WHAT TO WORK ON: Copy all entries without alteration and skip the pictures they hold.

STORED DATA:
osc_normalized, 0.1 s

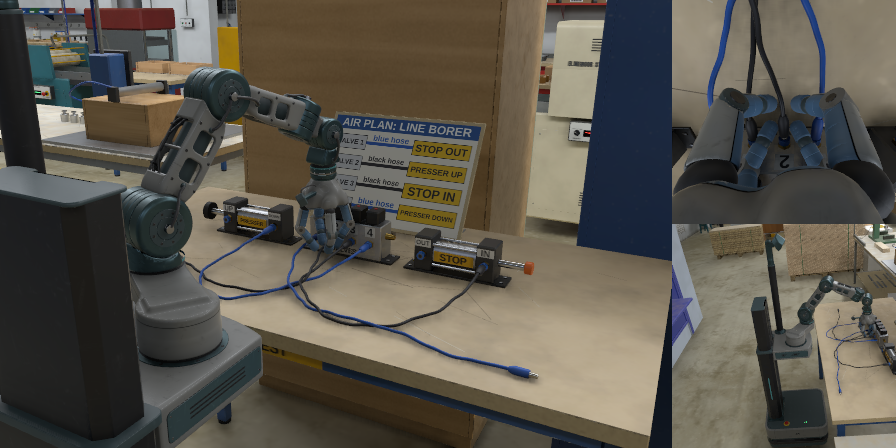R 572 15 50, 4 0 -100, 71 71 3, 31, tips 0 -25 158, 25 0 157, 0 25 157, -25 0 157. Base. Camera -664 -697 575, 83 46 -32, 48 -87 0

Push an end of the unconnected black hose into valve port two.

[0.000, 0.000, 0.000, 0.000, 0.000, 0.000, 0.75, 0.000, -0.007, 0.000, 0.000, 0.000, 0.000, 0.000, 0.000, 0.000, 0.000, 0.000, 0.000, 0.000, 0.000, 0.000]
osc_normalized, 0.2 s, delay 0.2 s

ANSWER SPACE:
osc_normalized, 0.1 s

R 572 15 50, 4 0 -100, 71 71 3, 31, tips 0 -25 158, 25 0 157, 0 25 157, -25 0 157. Base. Camera -664 -697 575, 83 46 -32, 48 -87 0

Push an end of the unconnected black hose into valve port two.

[0.000, 0.000, 0.000, 0.000, 0.000, 0.000, 0.75, 0.000, -0.007, 0.000, 0.000, 0.000, 0.000, 0.000, 0.000, 0.000, 0.000, 0.000, 0.000, 0.000, 0.000, 0.000]
osc_normalized, 0.2 s, delay 0.2 s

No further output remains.